Trincomalee situated on the East coast will be the furthest east or north we will travel in this occasion in Sri Lanka. With a huge harbour, described by the British Admiral, Lord Nelson as being “the finest natural harbour in the world”, the town and the large neval bases have seen some action the last two to three decades as they have been targeted by the LTTE terrorist. And not to mention the 2004 Tsunami.
But today there is very little going for the town. Getting here from Anuradhapura means going through number of time consuming check points but the police manning the post have been friendly and helpful.

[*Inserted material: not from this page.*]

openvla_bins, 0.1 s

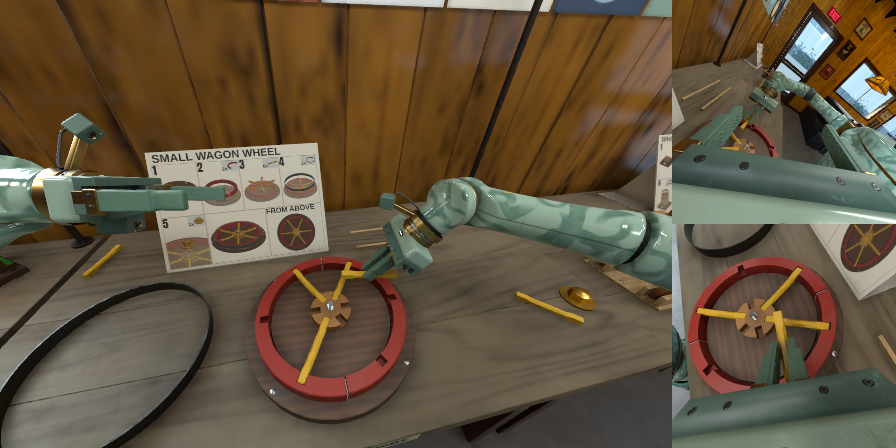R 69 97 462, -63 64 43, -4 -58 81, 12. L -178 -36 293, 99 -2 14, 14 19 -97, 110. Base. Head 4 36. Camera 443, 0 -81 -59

And once you get here, there is little or no accommodation as there is virtually no tourist, local or foreign. But the some of the countries best beaches are found in the east coast, to the north and south of Trincomalee



The town centre is a hot and dusty ramshackle but lively. Here the ethnic mix of Singhalese Tamil And the Muslim is more or less even but not always harmonious but adds to the charm
The region is dotted with hot water springs that used to be popular with the locals but they are deserted these days (below). But we thought that we would drop by the most well known hot water springs and healing baths at Kanniya , again no one here except the army personal maning the nearest check points.



As we head back south towards thrill country, we came across some wild elephants grazing just of the main road.